E quem fica mais doente um bocadinho todos os dias? Esse está a perder? É um perdedor? Um falhado? “O meu filho é um falhado porque perdeu a luta contra o cancro?” — Pergunta-se legitimamente uma mãe.

Essas são as questões reais que são difíceis de discutir e de ultrapassar.

Depois temos as fáceis e, porque o são, talvez deva falar também sobre elas, para que a sua insignificância nos faça interrogarmo-nos sobre os motivos que nos levam a não as enfrentar e ultrapassar, dada a sua facilidade comparativa.

Vejamos algumas delas:

- A oportunidade de os pais poderem, ambos, acompanhar um filho doente, sobretudo em alturas críticas da doença. Um diagnóstico, uma recidiva, uma notícia de morte anunciada. Os pais exigem estar com os seus filhos com dignidade e podendo ausentar-se justificadamente dos seus trabalhos sem terem de arranjar desculpas fúteis ou optar sobre qual deles irá acompanhar o filho ou a filha.

Ou,

- Os filhos que querem finalmente comprar uma casa, sem terem de dizer a entidades, que nada têm a ver com isso, que estiveram doentes, quando existe uma lei que o salvaguarda, mas que ainda não foi regulamentada, pondo assim em causa um direito consagrado.

A regulamentação da lei que consagrou o direito ao esquecimento deveria ser uma coisa fácil.

E ainda:

- Os filhos podem querer ter filhos e por isso têm direito a ver a questão da fecundidade abordada e planeada desde o início dos seus tratamentos.
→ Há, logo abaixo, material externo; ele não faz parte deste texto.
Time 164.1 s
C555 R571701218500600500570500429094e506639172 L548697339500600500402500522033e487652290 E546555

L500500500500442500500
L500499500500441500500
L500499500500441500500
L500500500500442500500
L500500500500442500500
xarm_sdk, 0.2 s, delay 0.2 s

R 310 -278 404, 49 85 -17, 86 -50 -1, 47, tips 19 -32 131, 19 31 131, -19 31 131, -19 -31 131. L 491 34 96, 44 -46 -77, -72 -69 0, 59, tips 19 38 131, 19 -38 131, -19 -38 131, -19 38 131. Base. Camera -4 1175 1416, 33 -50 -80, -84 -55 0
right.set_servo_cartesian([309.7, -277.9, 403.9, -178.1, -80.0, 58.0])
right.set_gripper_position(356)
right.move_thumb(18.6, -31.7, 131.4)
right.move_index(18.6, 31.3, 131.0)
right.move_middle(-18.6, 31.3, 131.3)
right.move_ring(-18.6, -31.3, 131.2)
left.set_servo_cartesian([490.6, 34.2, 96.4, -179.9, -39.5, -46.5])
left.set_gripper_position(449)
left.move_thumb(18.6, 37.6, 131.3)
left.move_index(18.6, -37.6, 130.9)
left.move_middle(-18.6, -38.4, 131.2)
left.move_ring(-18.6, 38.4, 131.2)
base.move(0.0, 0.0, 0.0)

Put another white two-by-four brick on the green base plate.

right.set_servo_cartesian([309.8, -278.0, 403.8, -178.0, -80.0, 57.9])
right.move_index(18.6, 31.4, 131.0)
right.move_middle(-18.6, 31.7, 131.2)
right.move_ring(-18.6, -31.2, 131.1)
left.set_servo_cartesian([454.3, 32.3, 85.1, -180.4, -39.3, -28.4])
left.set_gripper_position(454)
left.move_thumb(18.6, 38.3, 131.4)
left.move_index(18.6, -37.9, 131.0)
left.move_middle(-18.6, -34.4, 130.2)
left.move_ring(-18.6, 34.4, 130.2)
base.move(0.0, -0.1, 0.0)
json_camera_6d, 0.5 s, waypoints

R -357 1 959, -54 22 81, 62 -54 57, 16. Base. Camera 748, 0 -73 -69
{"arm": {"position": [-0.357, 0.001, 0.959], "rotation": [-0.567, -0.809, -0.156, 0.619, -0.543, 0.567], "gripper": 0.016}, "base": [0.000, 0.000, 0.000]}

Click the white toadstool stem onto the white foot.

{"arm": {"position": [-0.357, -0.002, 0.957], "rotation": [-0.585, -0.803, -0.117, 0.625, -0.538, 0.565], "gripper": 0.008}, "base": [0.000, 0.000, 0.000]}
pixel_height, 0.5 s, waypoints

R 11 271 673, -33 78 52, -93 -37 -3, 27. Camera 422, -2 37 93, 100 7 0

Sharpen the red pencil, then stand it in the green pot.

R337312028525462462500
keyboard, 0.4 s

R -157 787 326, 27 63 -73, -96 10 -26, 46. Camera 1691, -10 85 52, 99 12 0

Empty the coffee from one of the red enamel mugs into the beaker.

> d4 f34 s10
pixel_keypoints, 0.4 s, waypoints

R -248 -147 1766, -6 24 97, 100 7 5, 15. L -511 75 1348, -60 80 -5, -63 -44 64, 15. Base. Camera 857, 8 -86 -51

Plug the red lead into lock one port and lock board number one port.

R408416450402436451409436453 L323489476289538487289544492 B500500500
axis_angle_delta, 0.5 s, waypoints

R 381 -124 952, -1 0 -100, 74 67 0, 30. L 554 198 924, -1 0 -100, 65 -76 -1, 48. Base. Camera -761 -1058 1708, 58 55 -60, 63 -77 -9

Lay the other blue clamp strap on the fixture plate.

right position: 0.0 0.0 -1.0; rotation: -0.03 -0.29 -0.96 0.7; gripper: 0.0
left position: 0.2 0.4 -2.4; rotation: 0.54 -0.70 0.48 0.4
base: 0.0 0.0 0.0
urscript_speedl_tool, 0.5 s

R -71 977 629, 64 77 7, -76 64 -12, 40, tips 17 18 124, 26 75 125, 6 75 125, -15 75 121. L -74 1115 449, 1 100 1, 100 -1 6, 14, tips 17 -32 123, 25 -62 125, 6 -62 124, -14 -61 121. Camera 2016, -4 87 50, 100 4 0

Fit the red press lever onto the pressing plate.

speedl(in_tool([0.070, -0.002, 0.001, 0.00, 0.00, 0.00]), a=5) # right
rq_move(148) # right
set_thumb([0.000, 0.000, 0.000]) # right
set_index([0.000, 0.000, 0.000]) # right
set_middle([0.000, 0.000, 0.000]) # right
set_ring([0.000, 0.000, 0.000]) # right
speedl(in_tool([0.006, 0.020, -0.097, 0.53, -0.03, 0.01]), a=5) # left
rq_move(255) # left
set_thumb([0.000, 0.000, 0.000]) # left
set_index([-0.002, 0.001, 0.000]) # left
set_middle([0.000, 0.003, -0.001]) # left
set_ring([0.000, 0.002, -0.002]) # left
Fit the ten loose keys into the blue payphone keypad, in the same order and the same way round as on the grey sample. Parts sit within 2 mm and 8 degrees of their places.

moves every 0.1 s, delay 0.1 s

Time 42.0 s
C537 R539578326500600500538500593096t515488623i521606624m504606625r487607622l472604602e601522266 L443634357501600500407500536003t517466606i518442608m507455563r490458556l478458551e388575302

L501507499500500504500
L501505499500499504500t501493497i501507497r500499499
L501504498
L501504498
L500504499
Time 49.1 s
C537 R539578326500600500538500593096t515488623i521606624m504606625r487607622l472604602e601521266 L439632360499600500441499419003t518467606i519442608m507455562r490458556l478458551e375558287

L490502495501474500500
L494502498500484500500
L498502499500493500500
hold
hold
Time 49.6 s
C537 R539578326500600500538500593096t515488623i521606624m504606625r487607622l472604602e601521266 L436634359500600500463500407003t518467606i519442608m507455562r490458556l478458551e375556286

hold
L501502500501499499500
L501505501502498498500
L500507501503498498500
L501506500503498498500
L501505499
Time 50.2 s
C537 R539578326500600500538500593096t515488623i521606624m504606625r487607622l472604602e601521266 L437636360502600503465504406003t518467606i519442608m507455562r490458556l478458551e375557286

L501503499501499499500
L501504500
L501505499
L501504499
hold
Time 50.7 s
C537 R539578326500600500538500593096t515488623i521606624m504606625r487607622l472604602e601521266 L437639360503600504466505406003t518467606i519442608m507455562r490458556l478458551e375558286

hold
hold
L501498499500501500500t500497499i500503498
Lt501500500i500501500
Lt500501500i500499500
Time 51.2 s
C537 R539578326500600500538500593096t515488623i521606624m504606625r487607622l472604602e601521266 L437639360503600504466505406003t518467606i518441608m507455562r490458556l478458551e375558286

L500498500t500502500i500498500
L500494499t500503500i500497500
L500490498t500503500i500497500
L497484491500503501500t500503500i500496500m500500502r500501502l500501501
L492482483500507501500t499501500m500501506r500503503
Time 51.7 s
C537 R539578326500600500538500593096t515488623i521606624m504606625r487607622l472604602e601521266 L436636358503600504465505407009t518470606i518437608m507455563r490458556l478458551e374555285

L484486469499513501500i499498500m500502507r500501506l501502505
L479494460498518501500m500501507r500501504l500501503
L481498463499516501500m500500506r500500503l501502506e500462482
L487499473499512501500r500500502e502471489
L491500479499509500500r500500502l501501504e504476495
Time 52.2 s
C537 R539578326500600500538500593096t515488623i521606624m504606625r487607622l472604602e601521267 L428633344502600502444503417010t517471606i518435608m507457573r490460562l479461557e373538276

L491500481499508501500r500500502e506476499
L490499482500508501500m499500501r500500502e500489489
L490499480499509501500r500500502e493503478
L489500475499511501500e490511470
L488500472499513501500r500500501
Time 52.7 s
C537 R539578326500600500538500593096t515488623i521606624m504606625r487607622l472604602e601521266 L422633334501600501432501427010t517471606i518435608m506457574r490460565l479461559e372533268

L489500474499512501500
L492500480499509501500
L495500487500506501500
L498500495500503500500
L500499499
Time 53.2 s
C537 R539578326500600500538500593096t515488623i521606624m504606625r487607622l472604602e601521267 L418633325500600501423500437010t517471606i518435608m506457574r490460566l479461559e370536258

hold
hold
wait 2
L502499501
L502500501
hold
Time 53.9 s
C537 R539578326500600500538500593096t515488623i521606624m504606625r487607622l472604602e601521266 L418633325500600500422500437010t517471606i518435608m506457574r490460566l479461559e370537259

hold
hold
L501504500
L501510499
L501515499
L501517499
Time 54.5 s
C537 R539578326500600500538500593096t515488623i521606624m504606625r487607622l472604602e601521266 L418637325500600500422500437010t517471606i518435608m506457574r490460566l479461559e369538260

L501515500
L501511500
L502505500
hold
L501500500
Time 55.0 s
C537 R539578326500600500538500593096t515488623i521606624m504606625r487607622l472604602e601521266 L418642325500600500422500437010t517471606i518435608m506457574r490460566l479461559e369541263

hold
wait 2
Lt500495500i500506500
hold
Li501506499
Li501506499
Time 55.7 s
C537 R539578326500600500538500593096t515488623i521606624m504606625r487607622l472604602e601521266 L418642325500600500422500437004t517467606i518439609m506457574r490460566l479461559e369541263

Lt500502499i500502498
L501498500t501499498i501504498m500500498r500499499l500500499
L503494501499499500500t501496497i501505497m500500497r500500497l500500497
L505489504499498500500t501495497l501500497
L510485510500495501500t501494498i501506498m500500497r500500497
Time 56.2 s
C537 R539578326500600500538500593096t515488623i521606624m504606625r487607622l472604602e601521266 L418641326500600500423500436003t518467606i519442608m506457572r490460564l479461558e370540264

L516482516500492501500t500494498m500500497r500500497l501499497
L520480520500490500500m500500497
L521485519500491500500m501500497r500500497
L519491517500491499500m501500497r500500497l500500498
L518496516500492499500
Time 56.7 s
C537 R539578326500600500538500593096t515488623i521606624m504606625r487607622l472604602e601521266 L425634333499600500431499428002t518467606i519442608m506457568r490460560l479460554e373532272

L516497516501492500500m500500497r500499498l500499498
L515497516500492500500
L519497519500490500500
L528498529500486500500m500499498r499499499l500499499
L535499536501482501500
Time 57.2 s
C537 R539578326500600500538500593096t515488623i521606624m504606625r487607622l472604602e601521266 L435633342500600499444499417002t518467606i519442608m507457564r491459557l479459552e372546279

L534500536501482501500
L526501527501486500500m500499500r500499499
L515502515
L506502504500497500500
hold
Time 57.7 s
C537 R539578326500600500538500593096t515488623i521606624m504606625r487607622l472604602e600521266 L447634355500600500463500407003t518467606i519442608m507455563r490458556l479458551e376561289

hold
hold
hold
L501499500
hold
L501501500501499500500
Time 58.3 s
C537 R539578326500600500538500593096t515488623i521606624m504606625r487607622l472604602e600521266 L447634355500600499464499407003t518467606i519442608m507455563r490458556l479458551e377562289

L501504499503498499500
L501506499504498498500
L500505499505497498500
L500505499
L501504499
E algumas das que são ainda menores:

- A incompreensão que é dizer, ano após ano, que é muito, muito importante conhecer os dados sobre cancro pediátrico e nunca os conhecer.

A recente divulgação de alguns dados é uma provocação para uma realidade que atinge “cerca” de 400 casos novos por ano em Portugal.

Os dados existentes são parcelares, ou seja, não abrangem todos os casos. Também não abrangem todas as idades devido a uma tecnicalidade.

Parece que os dados assim parcelares existentes apontam para uma realidade que está a diminuir.

Ou seja, o cancro pediátrico, de acordo com esses dados está a diminuir.

Estará mesmo? É com base nessa premissa que se vão gerir e dimensionar os serviços de oncologia pediátrica? É com base nesse pressuposto que se vai orientar a investigação e que nos vamos comparar com o resto do mundo? E nesse “resto do mundo” o cancro pediátrico está a diminuir?

Parece que estou a fazer uma crítica a quem produziu esses dados, mas não estou. Eles representaram um esforço enorme e continuado de pessoas que admiro e respeito.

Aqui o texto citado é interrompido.